To Googlers, Levy notes, the motto “was a shortcut to remind everyone that Google was better than other companies.” This also seems to have been the upshot to Google’s rivals, to whom the motto smacked of arrogance. “Well, of course, you shouldn’t be evil,” Amazon founder Jeff Bezos told Battelle. “But then again, you shouldn’t have to brag about it either.”

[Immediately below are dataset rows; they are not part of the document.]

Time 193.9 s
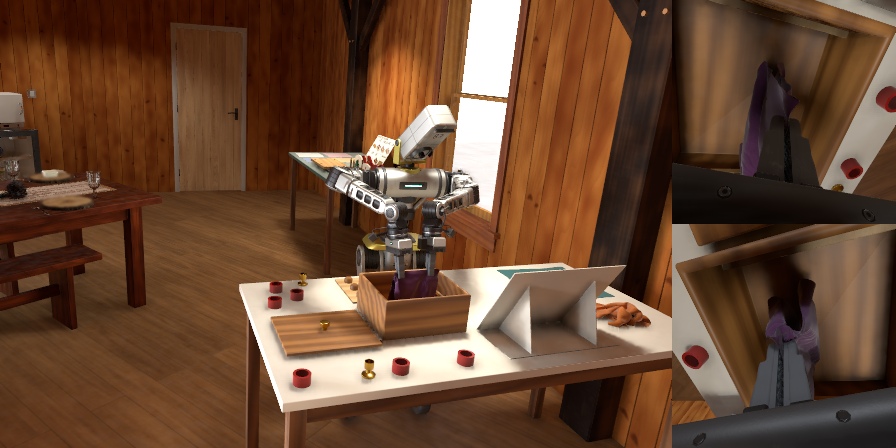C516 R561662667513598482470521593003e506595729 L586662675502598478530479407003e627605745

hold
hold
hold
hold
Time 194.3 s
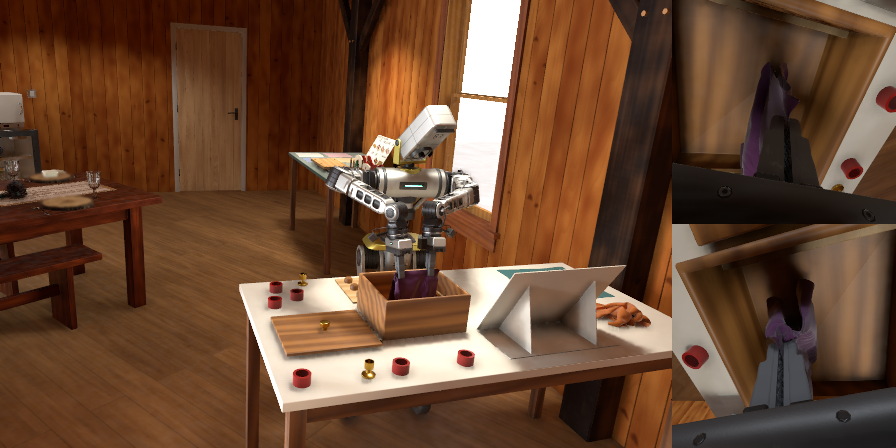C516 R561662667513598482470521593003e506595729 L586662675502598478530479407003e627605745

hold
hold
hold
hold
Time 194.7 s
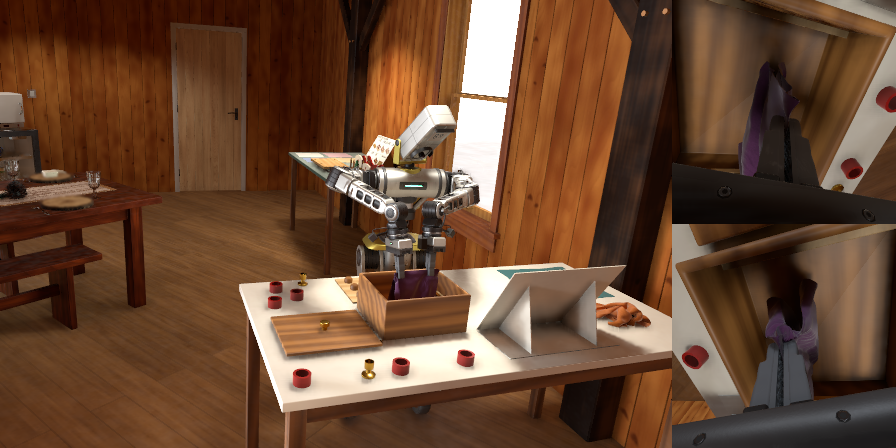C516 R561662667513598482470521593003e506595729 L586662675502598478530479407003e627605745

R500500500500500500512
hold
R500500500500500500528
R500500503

Google’s founders themselves have been less than unified about the motto over the years. Page was at least equivocally positive in an interview with Battelle, arguing that “Don’t Be Evil” is “much better than Be Good or something.” But Brin (with Page alongside him) told attendees of the 2007 Global Philanthropy Forum that the better choice indeed would have been “Be Good,” precisely because “ultimately we’re in a position where we do have a lot of resources and unique opportunities. So you should ‘not be evil’ and also take advantage of the opportunity you have to do good.” Eric Schmidt, true to form as the most practical of Google’s governing troika, gives the slogan a pragmatic interpretation in his 2014 book How Google Works:



The famous Google mantra of “Don’t be evil” is not entirely what it seems. Yes, it genuinely expresses a company value and aspiration that is deeply felt by employees. But “Don’t be evil” is mainly another way to empower employees…. Googlers do regularly check their moral compass when making decisions.

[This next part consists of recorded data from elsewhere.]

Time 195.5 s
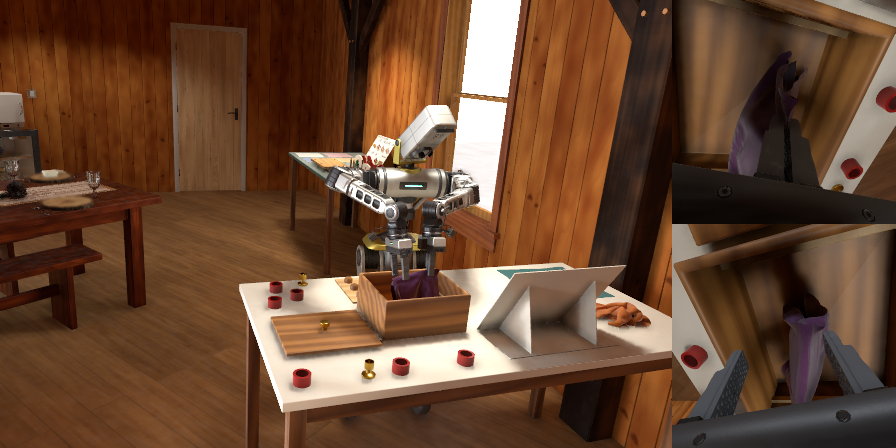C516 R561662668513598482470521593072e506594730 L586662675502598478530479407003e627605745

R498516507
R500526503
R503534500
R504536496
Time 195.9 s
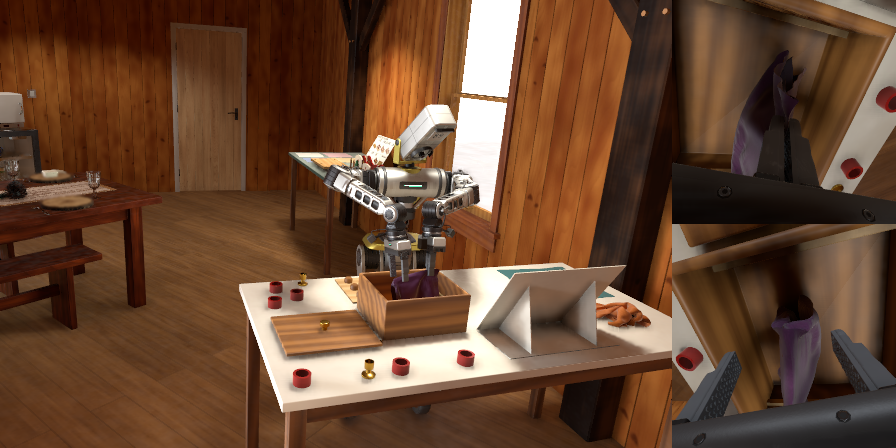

As Schmidt implies, “Don’t Be Evil” has never exactly been self-explanatory — or objective. In a 2003 Wired profile titled “Google vs. Evil,” Schmidt elaborated on the motto’s gnomic moral code: “Evil,” he said, “is what Sergey [Brin] says is evil.” Even at that early stage in the company’s life, Brin recognized that the slogan was more portentous for Google itself than for other companies. Google, as gateway to the World Wide Web, was effectively establishing the infrastructure and governing framework of the Internet, granting the company unique power to benefit or harm the public interest. As the author of the Wired article explained, “Governments, religious bodies, businesses, and individuals are all bearing down on the company, forcing Brin to make decisions that have an effect on the entire Internet. ‘Things that would normally be side issues for another company carry the weight of responsibility for us,’ Brin says.”

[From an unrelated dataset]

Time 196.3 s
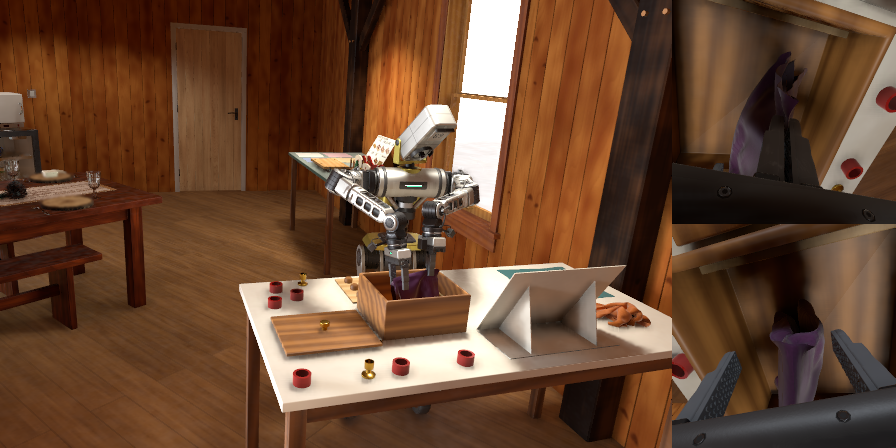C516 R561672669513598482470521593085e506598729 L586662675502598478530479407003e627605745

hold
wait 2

“Don’t Be Evil” is a catchy slogan. But Google’s self-conception as definer and defender of the public interest is more revealing and weighty. The public focus on the slogan has distracted from the more fundamental values embodied in Google’s mission statement: “to organize the world’s information, making it universally accessible and useful.” On its face, Google’s mission — a clear, practical goal that everyone, it seems, can find laudable — sounds value-neutral, just as its organization of information purportedly is. But one has to ask: Useful for what? And according to whom?


What a Googler Wants


There has always been more to Google’s mission than merely helping people find the information they ask for. In the 2013 update of the Founders Letter, Page described the “search engine of my dreams,” which “provides information without you even having to ask, so no more digging around in your inbox to find the tracking number for a much-needed delivery; it’s already there on your screen.” Or, as Page and Brin describe in the 2005 Founders Letter,



Our search team also works very hard on relevancy — getting you exactly what you want, even when you aren’t sure what you need. For example, when Google believes you really want images, it returns them, even if you didn’t ask (try a query on sunsets).



Page acknowledged in the 2013 letter that “in many ways, we’re a million miles away” from that perfect search engine — “one that gets you just the right information at the exact moment you need it with almost no effort.” In the 2007 Founders Letter, they explain: “To do a perfect job, you would need to understand all the world’s information, and the precise meaning of every query.”